La militanza liberale di Tortora a più riprese si intreccia con quella di Bruno Lauzi, “l’unico cantautore liberale”, descritto da Grassi Orsini non come un semplice elettore o simpatizzante ma quale dirigente politico, sia pure non professionale, che paga quell’appartenenza anche sul piano della popolarità. Una storia politica poco nota, oscurata dalla fama di cantautore e dalla limitata conoscenza intorno alla vita interna del Pli.

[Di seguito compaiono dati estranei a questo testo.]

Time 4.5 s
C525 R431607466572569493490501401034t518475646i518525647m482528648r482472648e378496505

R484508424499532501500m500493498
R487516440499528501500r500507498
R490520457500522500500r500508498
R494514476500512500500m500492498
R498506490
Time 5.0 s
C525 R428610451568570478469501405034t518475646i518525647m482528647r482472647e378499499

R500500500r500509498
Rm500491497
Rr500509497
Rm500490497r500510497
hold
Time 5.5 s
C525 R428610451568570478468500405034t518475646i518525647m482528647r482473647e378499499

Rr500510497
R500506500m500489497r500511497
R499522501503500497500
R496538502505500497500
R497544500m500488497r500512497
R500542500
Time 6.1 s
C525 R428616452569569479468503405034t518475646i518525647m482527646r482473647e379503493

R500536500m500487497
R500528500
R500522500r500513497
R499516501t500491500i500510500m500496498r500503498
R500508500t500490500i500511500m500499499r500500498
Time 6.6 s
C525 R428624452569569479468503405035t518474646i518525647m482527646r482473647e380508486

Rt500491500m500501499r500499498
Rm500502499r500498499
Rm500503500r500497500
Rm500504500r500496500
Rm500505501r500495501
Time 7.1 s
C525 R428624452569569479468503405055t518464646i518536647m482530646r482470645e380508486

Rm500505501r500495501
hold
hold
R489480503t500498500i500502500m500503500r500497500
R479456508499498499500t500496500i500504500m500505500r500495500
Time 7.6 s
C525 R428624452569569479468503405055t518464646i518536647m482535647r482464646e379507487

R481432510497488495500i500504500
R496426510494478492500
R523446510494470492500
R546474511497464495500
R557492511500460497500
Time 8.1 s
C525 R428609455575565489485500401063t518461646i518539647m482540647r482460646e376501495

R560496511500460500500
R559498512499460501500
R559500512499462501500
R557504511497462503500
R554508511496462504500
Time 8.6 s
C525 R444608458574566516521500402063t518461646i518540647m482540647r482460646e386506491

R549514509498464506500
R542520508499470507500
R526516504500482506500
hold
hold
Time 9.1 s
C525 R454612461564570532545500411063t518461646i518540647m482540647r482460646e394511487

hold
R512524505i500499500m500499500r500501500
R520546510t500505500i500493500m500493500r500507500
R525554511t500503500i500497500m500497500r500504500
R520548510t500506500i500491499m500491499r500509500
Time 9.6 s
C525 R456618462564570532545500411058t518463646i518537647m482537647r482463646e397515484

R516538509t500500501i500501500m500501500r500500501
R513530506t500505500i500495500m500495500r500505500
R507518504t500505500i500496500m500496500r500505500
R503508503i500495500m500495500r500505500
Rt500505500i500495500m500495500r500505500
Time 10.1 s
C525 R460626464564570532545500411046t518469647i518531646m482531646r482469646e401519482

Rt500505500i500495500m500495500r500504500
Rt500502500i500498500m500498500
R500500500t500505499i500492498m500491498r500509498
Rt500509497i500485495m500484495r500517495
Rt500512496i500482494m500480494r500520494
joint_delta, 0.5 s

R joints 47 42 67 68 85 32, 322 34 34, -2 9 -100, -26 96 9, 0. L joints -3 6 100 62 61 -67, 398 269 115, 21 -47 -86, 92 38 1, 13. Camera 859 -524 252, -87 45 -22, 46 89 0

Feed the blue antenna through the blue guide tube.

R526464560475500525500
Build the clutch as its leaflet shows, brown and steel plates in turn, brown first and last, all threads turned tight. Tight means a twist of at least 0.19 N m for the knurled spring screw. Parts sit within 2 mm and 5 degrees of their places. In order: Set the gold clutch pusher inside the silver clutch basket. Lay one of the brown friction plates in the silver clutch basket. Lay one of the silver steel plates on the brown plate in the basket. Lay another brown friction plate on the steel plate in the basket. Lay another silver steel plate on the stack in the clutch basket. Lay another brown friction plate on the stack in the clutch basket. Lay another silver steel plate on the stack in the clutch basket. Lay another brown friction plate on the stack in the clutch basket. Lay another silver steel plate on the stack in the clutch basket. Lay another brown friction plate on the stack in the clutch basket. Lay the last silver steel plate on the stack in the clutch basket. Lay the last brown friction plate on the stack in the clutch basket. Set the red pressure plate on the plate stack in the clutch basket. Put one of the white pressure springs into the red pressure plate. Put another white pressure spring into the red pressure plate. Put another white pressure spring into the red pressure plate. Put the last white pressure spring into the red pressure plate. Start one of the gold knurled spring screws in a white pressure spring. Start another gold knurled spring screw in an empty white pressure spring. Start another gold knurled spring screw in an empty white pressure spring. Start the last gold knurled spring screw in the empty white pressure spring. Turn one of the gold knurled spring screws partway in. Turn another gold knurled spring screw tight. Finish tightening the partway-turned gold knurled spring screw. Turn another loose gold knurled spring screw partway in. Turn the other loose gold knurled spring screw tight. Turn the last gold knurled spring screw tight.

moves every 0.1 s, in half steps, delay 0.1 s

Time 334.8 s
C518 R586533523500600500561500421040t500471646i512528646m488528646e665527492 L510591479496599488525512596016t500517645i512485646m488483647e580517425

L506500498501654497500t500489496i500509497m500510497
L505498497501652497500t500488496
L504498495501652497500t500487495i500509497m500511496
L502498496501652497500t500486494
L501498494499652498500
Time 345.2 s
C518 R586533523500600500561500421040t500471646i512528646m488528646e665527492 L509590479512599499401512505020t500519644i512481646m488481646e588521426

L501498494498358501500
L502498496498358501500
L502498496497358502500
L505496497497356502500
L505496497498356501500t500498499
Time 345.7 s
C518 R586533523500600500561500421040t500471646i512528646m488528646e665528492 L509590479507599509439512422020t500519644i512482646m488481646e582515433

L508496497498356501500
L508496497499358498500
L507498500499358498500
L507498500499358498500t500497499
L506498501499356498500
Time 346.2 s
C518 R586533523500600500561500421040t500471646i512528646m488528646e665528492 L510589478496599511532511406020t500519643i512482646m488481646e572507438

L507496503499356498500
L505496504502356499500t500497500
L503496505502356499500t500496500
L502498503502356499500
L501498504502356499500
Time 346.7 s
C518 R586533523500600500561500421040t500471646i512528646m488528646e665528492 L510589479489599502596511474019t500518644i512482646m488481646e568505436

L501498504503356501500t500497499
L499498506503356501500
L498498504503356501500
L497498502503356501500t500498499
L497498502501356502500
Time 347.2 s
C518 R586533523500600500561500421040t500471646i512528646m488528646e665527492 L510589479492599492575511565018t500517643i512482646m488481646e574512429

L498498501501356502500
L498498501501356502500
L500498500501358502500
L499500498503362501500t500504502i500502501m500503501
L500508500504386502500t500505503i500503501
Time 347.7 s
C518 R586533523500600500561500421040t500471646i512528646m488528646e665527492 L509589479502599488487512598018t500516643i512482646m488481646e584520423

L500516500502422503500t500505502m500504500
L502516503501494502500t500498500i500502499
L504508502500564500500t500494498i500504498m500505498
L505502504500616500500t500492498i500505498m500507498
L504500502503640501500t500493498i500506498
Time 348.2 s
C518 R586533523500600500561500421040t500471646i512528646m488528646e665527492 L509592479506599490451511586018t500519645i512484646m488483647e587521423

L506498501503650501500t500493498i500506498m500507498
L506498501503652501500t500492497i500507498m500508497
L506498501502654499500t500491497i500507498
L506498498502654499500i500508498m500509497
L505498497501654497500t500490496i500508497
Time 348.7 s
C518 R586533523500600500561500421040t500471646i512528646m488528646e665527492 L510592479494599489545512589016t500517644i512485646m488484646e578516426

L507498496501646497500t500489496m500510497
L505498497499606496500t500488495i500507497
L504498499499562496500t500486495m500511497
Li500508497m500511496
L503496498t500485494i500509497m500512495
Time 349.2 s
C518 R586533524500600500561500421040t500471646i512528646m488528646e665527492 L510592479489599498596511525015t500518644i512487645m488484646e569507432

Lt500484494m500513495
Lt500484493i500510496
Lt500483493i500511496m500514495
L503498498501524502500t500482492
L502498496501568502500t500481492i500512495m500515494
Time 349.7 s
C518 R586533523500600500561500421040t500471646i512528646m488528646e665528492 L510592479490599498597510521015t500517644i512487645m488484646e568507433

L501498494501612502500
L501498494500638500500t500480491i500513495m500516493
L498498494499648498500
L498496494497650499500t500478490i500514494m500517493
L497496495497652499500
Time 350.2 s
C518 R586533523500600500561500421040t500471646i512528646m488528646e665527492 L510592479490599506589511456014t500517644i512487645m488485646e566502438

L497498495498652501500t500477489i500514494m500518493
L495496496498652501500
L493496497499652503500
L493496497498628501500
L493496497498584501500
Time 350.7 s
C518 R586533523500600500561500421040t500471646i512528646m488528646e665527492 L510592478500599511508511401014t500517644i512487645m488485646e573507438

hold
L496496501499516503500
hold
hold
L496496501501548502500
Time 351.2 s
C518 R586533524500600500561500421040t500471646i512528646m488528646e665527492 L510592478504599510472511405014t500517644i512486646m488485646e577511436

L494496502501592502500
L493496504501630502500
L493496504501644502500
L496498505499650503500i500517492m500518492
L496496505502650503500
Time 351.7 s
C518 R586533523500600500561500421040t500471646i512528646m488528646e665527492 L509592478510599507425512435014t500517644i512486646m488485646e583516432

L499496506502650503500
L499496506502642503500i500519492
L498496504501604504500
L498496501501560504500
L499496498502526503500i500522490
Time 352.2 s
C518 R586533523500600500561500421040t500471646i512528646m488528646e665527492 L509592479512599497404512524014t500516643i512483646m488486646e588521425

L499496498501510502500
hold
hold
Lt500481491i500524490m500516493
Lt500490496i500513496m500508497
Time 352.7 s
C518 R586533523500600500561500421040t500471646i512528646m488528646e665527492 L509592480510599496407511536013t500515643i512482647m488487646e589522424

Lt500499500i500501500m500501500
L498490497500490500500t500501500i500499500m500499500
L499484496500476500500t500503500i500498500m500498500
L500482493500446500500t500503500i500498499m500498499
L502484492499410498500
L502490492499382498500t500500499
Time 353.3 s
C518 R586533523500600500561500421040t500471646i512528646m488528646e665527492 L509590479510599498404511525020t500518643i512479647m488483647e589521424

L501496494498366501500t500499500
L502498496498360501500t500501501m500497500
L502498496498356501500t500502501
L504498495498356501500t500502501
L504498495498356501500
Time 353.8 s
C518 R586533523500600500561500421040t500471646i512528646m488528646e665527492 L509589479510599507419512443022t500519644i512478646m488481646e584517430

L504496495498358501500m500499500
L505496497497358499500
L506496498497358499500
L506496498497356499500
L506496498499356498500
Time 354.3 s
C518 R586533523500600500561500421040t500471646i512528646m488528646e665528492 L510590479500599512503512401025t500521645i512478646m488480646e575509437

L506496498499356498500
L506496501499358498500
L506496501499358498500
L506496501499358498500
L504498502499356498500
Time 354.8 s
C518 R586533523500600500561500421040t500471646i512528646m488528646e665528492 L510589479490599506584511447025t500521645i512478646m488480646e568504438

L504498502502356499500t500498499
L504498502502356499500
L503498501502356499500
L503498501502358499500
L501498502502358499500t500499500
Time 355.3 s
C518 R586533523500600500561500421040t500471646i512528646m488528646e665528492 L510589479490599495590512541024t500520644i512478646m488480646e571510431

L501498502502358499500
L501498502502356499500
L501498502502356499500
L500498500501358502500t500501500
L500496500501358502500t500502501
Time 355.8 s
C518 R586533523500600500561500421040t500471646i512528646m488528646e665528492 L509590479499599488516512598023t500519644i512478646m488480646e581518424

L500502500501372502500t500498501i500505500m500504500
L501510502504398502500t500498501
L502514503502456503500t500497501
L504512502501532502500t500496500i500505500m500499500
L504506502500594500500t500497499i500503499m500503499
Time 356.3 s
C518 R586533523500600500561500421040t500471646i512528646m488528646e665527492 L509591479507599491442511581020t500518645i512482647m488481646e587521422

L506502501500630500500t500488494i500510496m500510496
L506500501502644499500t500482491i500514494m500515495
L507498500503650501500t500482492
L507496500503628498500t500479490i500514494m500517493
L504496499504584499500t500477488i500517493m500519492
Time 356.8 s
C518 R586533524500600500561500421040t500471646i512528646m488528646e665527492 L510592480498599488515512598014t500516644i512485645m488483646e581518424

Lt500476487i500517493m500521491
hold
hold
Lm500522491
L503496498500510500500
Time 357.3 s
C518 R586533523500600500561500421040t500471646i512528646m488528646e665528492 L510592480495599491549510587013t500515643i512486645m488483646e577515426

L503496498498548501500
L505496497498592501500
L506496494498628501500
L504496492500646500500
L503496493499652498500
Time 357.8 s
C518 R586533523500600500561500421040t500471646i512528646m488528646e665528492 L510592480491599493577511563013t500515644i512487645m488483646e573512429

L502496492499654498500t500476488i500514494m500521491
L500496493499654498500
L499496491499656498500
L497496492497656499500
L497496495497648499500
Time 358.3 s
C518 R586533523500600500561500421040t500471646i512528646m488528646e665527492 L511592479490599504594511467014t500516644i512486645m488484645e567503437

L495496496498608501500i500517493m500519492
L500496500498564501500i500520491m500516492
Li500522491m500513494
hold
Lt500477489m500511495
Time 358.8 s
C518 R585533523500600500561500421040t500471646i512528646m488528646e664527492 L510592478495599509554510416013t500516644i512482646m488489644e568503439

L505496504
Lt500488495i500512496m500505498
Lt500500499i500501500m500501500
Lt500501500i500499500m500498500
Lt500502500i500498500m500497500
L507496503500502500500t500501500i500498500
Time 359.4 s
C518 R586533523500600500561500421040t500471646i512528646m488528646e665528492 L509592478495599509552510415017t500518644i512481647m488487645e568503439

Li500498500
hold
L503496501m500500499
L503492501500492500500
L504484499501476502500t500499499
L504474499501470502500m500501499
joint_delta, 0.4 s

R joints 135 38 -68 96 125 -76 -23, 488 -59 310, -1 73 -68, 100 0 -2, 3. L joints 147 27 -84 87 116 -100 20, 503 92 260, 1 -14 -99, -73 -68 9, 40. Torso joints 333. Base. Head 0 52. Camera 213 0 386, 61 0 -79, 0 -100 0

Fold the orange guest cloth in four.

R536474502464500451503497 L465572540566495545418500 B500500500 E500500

Vi è in definitiva vi è una coerenza di fondo tra i due tomi. Gli spunti teorici del primo si ritrovano attuati nel secondo. Le voci dedicate al teatro, alla musica e alla letteratura nel primo tomo trovano puntuale riscontro nel secondo. Il riferimento alle discipline giuridiche è sviluppato nei profili biografici dei maestri liberali di quelle discipline. Gli esempi rischierebbero di essere innumerevoli. Basti citare la ricostruzione del cuore liberale della dottrina processualcivilistica novecentesca attraverso i ritratti di Chiovenda e Mortara la dimensione liberale del diritto penale attraverso Carrara.

Il diritto si configura come un fecondo terreno d’indagine che potrà essere ancor di più sviluppato nell’evoluzione online di un Dizionario che già contiene i riferimenti ai personaggi chiave – da Zanardelli a Baslini in tema di divorzio, ad esempio – nelle battaglie laiche sul terreno dei diritti civili.

In definitiva, si tratta di un Dizionario che aspira ad aprire un discorso più a fissarlo in un elenco. Un’opera destinata al tavolo di lavoro degli studiosi di svariate discipline. Il merito metodologico di fondo appare proprio quello di attraversare frontiere disciplinari e culturali più che di creare recinti dogmatici.